Bu karmaşık ve yorucu süreçten geçeli 6-7 sene olmuş biri olarak ve hasbelkader bir eğitimci gözüyle adaylara birkaç tavsiye vermek isterim.

Evvela genç arkadaşlarımız hedeflerinin ne olduğu konusunda net olmalılar. Sınava girmeden önceki hedefi ile sınav sonrası hedefi aynı olanlar kadar, farklı olanlar da çıkacaktır. Sınavdan beklenen sonucun, puanın gelmemesi hedefi ansızın değiştirebilir. Bu sebeple gitmek istedikleri bölümü çok iyi araştırıp, ‘’Beş sene sonra bu bölüm nerede olur?’’ sorusunu profesyonellerden de destek alarak çok iyi cevaplamaları gerekir. Birçok adayın bu tercihi ömrü boyunca telafi edecek hem maddi hem de manevi gücü olmayacaktır.

Açıkça ifade etmek gerekirse; her kamu yönetimi mezunu kaymakam olamayacaktır. Her uluslararası ilişkiler mezunu diplomatlık yapamayacak yahut uluslararası şirket bünyesinde çalışamayacaktır. Her öğretmen atanamayacaktır. Her tarih mezunu, Türk dili mezunu akademisyen koltuğuna oturamayacaktır. Bahsi geçen birçok meslek rekabetin, yığılmanın ve acımasız bir yarışın olduğu bölümler. Adayların bunları göze alarak, bilerek karar vermeleri, hayalleri gerçek yapabilecek azim ve yeteneklerinin olup olmadığını ölçmeleri gerekir. Hayaller gerçekleşirse mutluluk, gerçekleşmezse de çok ciddi bir yıkım sebebi olabilir. En doğru tabirle adaylar kendilerinin en iyi arkadaşı ve kendilerini en iyi tanıyan kişi olmalıdır.

Bölüm kadar bu bölümün okunduğu üniversite de son derece mühim. Üniversitenin vizyonu, akademisyen kadrosu, kampüs şartları (eğer bir kampüs görüntüsü varsa tabii), sosyal aktiviteler, adayların dikkat etmesi gereken özelliklerden biri olmalıdır. Tercih edilen şehir, oraya intibak edilip edilmeyeceği, iklim koşulları, insan yapısı, hepsi çok önemlidir.

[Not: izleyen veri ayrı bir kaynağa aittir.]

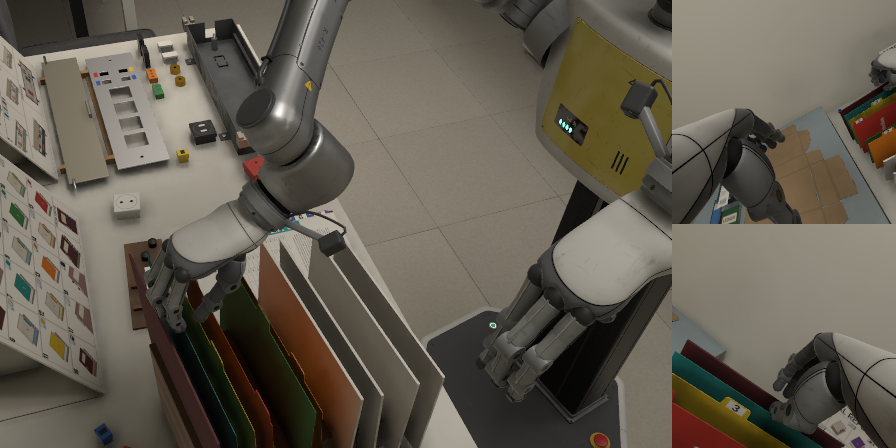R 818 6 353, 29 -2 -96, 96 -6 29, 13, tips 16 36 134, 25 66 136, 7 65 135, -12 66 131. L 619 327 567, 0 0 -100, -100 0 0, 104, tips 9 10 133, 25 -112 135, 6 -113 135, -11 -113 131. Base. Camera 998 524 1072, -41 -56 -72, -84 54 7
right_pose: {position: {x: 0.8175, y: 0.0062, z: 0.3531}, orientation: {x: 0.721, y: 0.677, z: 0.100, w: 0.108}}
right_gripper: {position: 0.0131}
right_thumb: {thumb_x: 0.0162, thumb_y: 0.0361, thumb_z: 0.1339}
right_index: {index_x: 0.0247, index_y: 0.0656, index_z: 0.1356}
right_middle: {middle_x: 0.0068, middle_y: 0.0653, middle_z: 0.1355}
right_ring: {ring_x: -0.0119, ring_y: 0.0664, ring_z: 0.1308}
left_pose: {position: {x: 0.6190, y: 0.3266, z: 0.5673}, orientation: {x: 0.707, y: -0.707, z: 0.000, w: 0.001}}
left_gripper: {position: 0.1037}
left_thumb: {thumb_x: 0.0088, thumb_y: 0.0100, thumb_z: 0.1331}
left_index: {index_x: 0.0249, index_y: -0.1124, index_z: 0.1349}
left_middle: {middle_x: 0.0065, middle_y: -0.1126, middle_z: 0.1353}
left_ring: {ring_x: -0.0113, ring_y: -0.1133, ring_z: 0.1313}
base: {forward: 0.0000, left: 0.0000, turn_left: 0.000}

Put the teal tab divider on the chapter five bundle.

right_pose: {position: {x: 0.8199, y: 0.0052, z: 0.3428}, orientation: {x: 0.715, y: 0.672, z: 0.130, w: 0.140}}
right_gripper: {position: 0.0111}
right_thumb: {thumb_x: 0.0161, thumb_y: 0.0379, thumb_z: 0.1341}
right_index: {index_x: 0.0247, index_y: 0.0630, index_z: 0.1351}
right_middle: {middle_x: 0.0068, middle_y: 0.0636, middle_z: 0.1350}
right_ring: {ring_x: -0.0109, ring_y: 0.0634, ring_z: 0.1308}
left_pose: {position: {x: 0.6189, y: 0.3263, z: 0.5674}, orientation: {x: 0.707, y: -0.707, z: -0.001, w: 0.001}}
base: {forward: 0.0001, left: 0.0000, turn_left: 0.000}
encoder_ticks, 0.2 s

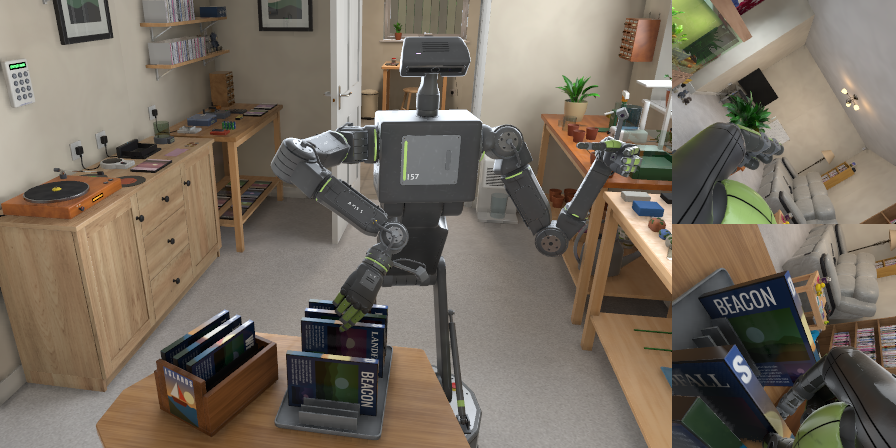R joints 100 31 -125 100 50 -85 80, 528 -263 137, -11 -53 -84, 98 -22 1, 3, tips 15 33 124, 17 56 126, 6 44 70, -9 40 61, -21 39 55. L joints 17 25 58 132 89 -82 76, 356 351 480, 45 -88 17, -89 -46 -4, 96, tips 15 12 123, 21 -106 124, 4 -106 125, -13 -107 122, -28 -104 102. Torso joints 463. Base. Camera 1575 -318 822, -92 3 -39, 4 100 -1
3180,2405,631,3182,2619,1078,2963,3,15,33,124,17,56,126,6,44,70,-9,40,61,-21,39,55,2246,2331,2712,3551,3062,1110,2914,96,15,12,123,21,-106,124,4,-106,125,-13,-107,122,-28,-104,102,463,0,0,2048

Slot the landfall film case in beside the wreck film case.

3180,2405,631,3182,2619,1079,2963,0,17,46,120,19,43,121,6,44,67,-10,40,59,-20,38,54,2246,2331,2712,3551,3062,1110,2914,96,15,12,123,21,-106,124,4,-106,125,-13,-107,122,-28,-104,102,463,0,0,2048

En önemlisi de üniversite ile bölümün tam bir ahenk yakalaması. Anadolu’nun kasaba hüviyetinden henüz çıkamamış bir vilayetinde diplomat olmak, büyük bir şirkette yönetici olmak hayali özellikle mesleki tecrübeye erişim, mesleki staj alanı bulma hususunda çok da gerçekçi olmayabilir. Bu sebeple adaylar isminin parıltısı yüksek diye salt üniversiteye bakıp, oradan herhangi bir bölüm okuma gafletine düşmemeli, bölümün parıltısı yüksek diye de asla intibak edemeyecekleri bir üniversite/şehir tercihi yapmamalıdırlar. Üniversite memnuniyet çalışmaları onlara mühim bir rehber görevi görecektir. (Bu konuda daha detaylı bilgi için hocam Prof. Dr. Cemil Yücel’in bir çalışması: https://www.uniar.net/tuma)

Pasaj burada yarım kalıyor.